Vielleicht hilft sie euch, damit ihr nicht unvorbereitet in ein Gespräch geht. Denn wichtig ist auch zu wissen, dass man Fragen stellen soll! Das zeigt Interesse an der Stelle und wirkt gut vorbereitet!

Sie ist ein guter Start und eine gute Hilfe im Berufsleben Start gewesen – irgendwann habe ich ich dann doch drauf verzichtet und nur noch auf mein Bauchgefühl gehört. Das ist schneller gewesen.


  • T) am Telefon abchecken

    2) Im zweiten Gespräch, falls da, fragen.

     

    Tätigkeit

o T) Befristet

o T) Arbeitsort? Hauptsächlich?

o T) Gibt es Außer-Haus Tätigkeiten / Reisetätigkeit?

§ Anteil?

§ Reisetätigkeit über Nacht?

· Wie lang?

§ Wird Firmenwagen gestellt?

§ Anteil festes Büro /Außer-Haus/ Vor-Ort im Haus bei Mitarbeitern?

o Aufgabenbereich

o Welche Verantwortung trage ich?

§ Entscheidungsbefugnis?

§ Handlungsspielraum?

§ Budgetverantwortung – Im Budgetierungsprozess auch involviert?

o Eigeninitiative gefragt? Beispiel Verbesserungsvorschlage?

§ Oder Arbeit nach Vorschrift und Anweisung?

o Aufgaben- und Projektverteilung

§ Freie Tages / Wochenplanung?

§ Oder Absprache mit Team / Vorgesetzten?

o 2) Weiterbildungs-Angebot?

§ 2) Kurse / Seminare / Workshops

§ 2) Weiterbildung am PC bei stressfreien Zeiten möglich? eBooks – Foren-Recherche?

§ 2) Beteiligung an Prüfungs- und Zertifizierungskosten?

  • Rahmenkonditionen

o Arbeitszeiten

§ Feste Arbeitszeiten / flexible Arbeitszeiten / Kernarbeitszeiten / Gleitzeit?

· Hintergrund: Bus/Bahn

§ Regelstunden pro Woche – Vertraglich oder Betriebsvereinbarung?

o Überstunden > Freizeitausgleich / Bezahlung?

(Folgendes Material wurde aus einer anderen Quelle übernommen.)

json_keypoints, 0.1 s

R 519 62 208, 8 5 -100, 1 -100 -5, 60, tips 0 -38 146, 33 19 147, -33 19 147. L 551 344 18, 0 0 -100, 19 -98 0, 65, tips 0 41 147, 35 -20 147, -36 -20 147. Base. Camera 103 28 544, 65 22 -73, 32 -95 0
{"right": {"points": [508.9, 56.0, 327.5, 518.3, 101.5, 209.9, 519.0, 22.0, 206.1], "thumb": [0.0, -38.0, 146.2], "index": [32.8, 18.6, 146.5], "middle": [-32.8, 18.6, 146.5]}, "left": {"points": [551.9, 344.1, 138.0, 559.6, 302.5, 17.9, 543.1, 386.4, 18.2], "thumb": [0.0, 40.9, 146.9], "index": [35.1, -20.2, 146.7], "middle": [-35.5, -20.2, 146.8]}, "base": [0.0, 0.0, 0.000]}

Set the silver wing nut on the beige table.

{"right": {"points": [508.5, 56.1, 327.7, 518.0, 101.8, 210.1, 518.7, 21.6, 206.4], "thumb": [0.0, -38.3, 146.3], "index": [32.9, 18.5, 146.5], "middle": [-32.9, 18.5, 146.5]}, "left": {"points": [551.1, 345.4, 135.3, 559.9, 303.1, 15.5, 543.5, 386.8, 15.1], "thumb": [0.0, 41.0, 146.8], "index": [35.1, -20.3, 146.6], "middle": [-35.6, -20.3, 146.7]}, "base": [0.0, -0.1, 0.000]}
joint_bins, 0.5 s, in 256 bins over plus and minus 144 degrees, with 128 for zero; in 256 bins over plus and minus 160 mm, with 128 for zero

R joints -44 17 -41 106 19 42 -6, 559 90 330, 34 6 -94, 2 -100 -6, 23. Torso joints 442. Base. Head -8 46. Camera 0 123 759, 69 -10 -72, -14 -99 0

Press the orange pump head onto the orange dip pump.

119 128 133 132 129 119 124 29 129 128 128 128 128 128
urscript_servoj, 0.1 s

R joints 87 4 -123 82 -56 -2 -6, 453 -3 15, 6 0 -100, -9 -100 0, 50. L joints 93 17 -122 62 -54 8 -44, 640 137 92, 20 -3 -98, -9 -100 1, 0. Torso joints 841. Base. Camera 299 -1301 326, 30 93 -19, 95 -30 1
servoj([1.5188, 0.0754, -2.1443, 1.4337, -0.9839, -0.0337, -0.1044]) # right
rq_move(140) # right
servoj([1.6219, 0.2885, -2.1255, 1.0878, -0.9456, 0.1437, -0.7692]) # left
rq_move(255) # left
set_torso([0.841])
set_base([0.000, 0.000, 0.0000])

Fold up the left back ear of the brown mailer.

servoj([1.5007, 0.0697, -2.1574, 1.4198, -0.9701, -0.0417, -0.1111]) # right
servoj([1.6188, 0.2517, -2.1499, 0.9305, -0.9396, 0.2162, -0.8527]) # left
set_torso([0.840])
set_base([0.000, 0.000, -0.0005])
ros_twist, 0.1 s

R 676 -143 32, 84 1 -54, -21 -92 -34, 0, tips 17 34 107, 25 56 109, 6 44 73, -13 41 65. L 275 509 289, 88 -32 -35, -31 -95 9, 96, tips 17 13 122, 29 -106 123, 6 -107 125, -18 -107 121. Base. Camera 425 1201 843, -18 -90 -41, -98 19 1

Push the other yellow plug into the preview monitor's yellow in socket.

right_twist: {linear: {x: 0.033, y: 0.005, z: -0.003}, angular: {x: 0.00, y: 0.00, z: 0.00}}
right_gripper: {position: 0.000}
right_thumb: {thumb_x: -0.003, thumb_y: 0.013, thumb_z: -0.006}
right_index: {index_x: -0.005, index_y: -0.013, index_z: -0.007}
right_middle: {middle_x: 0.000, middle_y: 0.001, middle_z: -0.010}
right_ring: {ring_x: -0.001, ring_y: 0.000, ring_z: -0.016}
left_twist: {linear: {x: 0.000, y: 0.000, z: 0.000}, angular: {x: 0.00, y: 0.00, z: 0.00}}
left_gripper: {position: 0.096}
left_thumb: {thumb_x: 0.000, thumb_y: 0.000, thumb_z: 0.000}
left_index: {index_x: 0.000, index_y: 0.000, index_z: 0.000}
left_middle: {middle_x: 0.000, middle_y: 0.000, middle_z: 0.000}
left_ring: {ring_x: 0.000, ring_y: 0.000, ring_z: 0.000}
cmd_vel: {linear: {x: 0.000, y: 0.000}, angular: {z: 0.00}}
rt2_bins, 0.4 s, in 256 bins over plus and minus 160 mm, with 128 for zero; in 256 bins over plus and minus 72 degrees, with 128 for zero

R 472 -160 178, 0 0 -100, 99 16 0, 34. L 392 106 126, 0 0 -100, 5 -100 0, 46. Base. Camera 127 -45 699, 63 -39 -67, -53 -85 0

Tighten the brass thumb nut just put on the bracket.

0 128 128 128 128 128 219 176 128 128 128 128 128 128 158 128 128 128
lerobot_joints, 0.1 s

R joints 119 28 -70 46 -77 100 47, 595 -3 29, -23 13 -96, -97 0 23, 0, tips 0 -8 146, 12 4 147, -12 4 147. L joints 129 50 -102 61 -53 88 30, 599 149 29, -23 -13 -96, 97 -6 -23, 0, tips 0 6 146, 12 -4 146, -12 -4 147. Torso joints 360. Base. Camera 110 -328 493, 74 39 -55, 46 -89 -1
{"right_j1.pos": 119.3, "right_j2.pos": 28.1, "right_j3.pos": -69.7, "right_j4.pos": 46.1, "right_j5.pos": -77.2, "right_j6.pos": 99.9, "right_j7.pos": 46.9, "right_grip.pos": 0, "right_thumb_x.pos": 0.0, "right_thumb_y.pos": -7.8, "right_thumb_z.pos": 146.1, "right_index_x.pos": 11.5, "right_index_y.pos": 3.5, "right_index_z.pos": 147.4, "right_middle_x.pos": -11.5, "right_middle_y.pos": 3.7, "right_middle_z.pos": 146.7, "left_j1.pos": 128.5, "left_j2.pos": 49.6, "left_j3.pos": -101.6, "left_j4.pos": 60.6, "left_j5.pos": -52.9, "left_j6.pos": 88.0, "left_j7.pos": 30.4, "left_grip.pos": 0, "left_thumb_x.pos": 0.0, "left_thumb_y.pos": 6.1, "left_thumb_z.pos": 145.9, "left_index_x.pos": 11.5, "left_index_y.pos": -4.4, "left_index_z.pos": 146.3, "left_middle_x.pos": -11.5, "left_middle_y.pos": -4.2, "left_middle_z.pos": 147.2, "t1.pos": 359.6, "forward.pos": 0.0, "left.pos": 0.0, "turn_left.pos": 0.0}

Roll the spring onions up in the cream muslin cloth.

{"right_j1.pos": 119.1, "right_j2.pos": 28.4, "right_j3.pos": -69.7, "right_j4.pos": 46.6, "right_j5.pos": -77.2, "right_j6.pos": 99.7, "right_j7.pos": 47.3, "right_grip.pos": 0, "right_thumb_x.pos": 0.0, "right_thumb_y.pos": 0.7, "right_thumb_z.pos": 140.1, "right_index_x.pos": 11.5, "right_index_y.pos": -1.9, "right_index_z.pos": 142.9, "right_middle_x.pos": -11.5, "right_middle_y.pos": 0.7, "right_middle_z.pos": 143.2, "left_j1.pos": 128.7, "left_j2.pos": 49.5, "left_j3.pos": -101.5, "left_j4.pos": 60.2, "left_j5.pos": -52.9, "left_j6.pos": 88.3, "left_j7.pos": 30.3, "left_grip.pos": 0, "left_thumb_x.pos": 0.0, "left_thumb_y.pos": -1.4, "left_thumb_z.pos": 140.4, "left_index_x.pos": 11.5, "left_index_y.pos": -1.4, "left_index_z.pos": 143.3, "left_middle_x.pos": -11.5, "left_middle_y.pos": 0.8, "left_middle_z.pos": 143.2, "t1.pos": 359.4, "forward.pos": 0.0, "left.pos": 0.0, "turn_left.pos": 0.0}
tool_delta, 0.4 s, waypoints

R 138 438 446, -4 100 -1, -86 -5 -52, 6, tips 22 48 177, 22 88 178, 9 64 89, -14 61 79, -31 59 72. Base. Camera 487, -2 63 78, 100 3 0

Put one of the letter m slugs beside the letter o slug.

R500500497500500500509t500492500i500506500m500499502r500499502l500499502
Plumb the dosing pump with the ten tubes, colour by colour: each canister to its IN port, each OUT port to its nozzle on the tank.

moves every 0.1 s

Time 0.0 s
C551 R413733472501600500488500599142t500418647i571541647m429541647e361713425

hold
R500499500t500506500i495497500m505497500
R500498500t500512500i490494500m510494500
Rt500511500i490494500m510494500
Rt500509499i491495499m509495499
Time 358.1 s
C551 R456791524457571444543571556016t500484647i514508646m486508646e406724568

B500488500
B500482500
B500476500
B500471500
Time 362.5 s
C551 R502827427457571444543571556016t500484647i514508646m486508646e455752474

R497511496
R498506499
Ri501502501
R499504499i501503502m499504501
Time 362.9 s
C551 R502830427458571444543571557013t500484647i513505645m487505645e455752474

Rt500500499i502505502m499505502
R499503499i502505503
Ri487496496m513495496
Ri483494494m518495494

§ Vertraglich oder Betriebsvereinbarung?

§ Keine Überstunden? Im Gehalt abgegolten?

o Wie viele Überstunden?

§ Dauerzustand?

§ Wie wird Überstunden zeitlich erfasst?

o Wochenendarbeit – Nachtarbeit ab 20 Uhr bis 06 – Bereitschaftsdienste – Schichtdienst

§ Häufigkeit?

§ Wie ist die Vergütung außerplanmäßiger Tätigkeiten?

§ Reisekostenerstattung

· Welche Verkehrsmittel?

o Urlaubsanspruch pro Jahr

o Jahresgehalt?

§ sonstige Leistungen? VWL, Fahrtkosten / Benzingutscheine?

§ 2) Gehaltsentwicklung

o Einarbeitungs-Plan?

§ Erfahrener Ansprechpartner bei technischen Fragen?

§ Firmen-Rundgang

§ Schnuppertag in Abteilungen

§ Dauer der Einarbeitungszeit

o Beispiel eines üblichen Tages

o Länge der Probezeit?

§ Kündigungsfrist vor und nach Probezeit

o 2) Pausenregelung

§ 2)fest oder Flexibel?

§ 2) Anrechnung auf Überstunden möglich, falls Pause nicht genommen?

§ 2) Kantine?

o 2) Unterkunftsmöglichkeit? Zuschuss oder Hilfe bei Wohnungssuche?

  • Umfeld

o Umfeld, welches zu administrieren ist?

§ Außenstellen? Wie viele davon betreue ich?

o Parkmöglichkeit oder Zug zur Anfahrt besser?

o Aktuelle Teamgröße der  Abteilung in der ich bin

§ Tätigkeit im Team oder Eigenverantwortlich

o Wer fachlicher und disziplinarischer Vorgesetzter?

§ Auf einer Stufe 1 – 10 1 =autoritär 10=kooperativ,demokratisch – wo einordnen

§ 2) Gut erreichbar?

o 2) Karrieremöglichkeit / Aufstiegschancen

§ 2) Größerer Aufgabenbereich möglich?

§ 2) Führungsstruktur – wo ist meine Rolle?

§ 2) Welche Rolle hat Abteilung in der Unternehmensstruktur?

o 2) Arbeitsmittel – neuester Stand?

§ Laptop (außer Haus), Handy (Rufbereitschaft), aktueller Computer (Vmware)?

o 2) Arbeit womit? Telefon? Email? Remote? Vor-Ort?

  • Ablauf

o Wie ist der Ablauf des Bewerbungsverfahrens? Gibt es ein zweites (2 ) )Vorstellungsgespräch? Welcher zeitliche Ablauf?

· Gespräch an sich

o Angenehme Situation?

o Angenehme Partner?

o Ausfragende, unpersönliche Fragen?